I just want it to last as long as possible. I want to sit in it for a while.”
“And that plan involves eating one bite every five minutes?”
“Indeed.”
Nolan offers me a look of feigned annoyance, then says, “We’ll keep this wedding going for a fortnight if that’s what you want, Darling.”
“With breaks, though,” I say.
My husband raises a brow.
“For the activities you have planned for after the wedding, of course,” I say, and his face lights up with a deft grin.
“Not with the pace at which you’re eating,” he says, stabbing a piece of my pheasant with his fork and popping it in his mouth.
We sit in silence for a moment, watching the reception play out beneath us.

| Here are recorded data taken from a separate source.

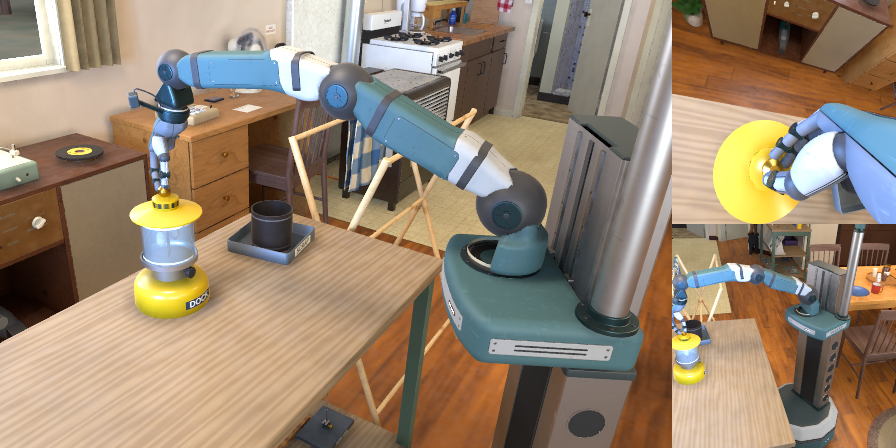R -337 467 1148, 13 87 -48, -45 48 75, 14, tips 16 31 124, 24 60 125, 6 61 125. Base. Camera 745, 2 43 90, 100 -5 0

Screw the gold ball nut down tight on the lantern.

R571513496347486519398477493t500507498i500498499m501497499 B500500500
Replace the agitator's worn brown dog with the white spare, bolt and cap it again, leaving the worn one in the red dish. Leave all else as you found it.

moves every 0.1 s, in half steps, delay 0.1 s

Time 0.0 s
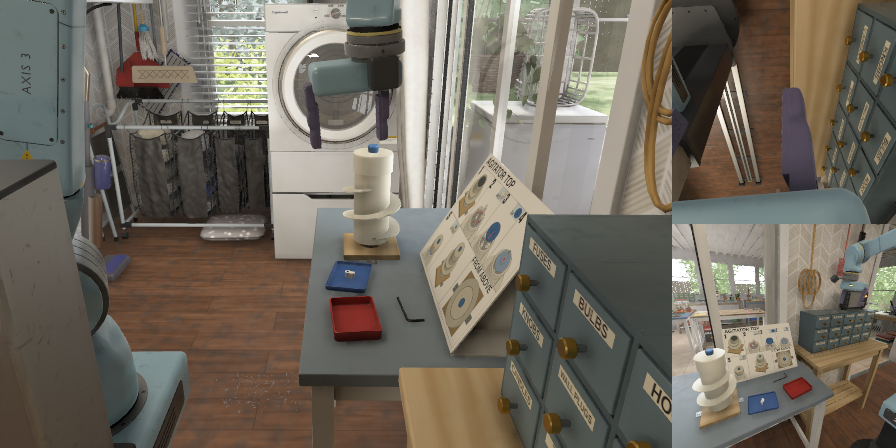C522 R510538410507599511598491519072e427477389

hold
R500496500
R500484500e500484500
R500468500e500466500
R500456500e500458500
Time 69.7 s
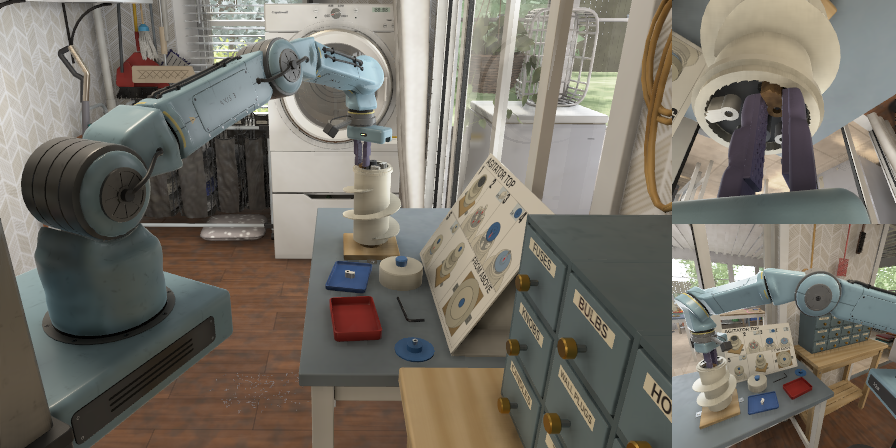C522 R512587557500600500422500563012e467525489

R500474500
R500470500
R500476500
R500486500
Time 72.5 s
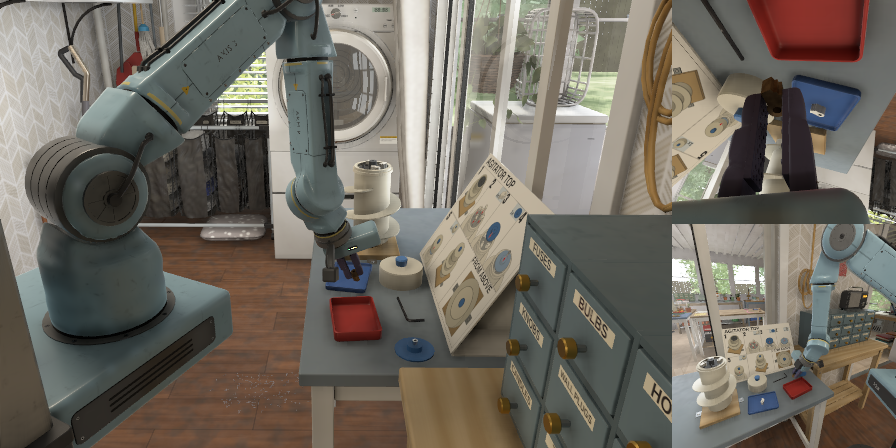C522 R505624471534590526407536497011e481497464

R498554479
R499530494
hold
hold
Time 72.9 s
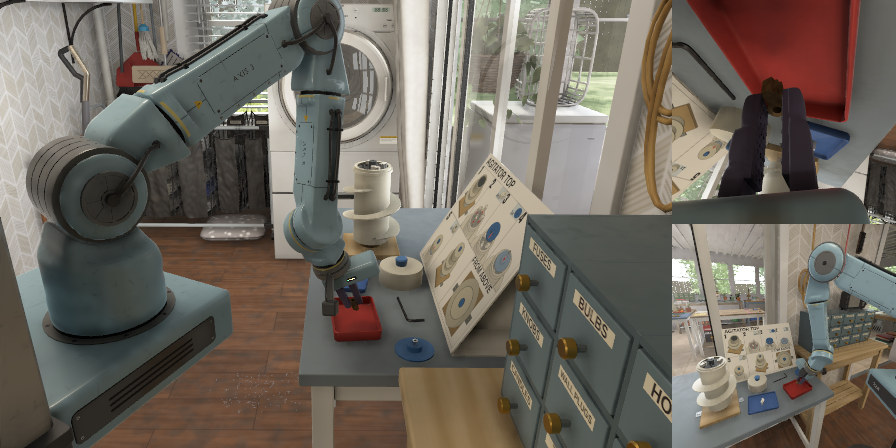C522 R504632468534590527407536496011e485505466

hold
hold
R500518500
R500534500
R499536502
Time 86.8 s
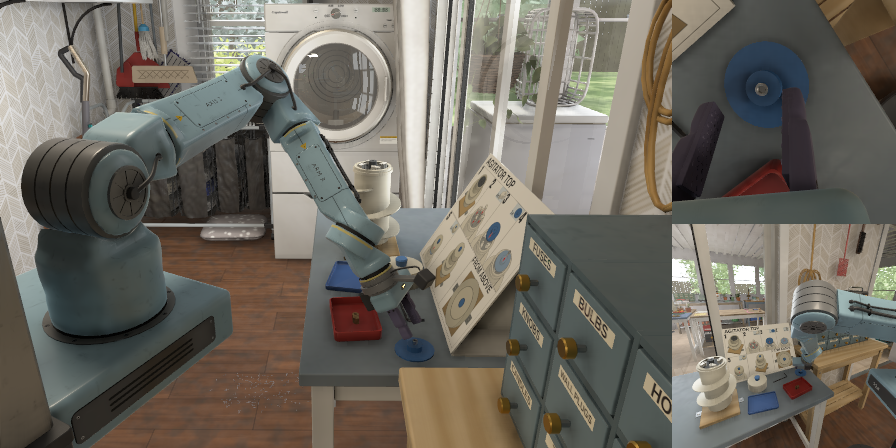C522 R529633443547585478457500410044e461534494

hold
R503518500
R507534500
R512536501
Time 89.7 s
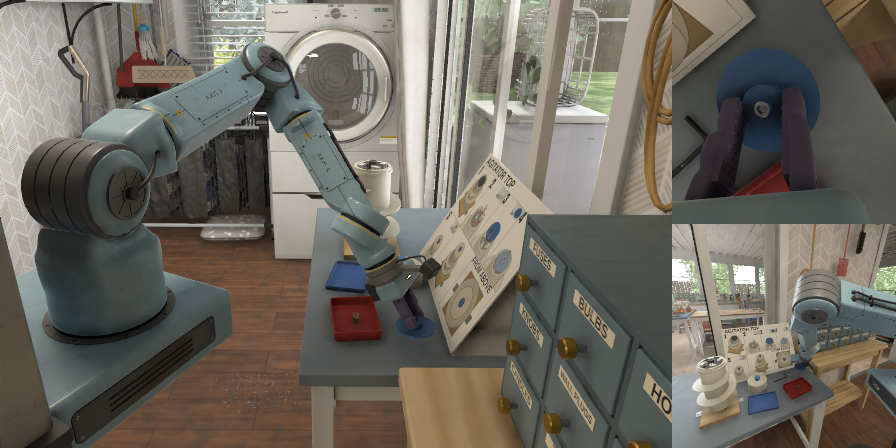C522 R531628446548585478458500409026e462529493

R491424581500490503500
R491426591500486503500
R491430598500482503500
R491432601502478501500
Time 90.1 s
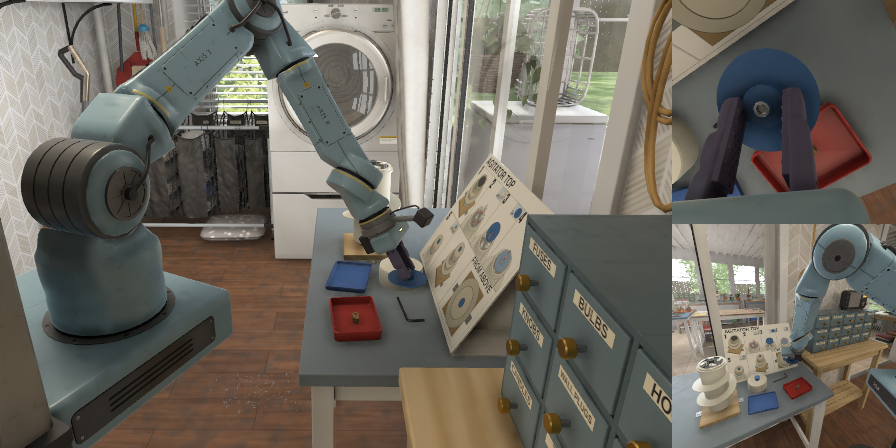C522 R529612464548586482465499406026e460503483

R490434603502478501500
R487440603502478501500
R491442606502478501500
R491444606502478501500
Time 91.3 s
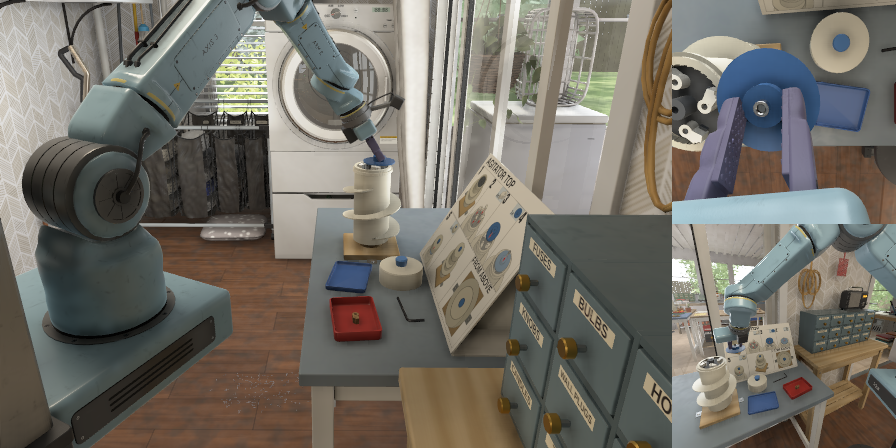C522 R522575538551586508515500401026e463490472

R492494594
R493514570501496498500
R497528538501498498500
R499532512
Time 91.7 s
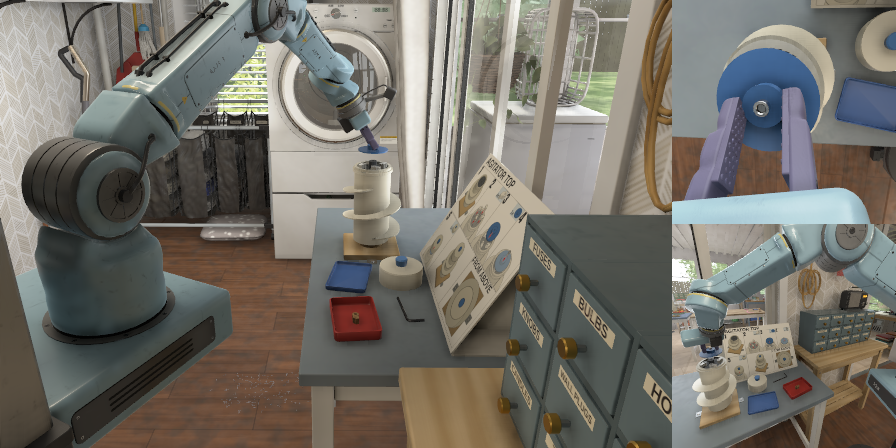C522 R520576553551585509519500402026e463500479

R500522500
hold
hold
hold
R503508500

Most everyone appears to be done eating, and the chairs have been moved out of the way to make room for dancing.
In the far corner, Michael sways and spins to the music.
I watch as Maddox saunters toward him, soon mirroring Michael’s dance moves.
I giggle, watching Maddox’s bulky form attempt Michael’s rather erratic movements.
“You’re not the only one who’s amused,” says Nolan, nodding toward the other side of the deck.
Charlie is watching from afar, hand over her mouth to suppress what I imagine has to be a giggle.
Soon, she’s prancing over to the other side of the deck, and joining Maddox and Michael in on the dance.
When the song shifts, Michael takes her hand, and Maddox takes the other, and the three spin around in a circle, falling down at Michael’s cues.
“You should go down there,” says Nolan. “Dance with them.”
I shake my head. “No. For the longest time, Michael only ever interacted with family. And then, when he started interacting with others, it was only with family around. Watching him have fun and play without me nearby—that’s another dream I never thought I’d get to see.”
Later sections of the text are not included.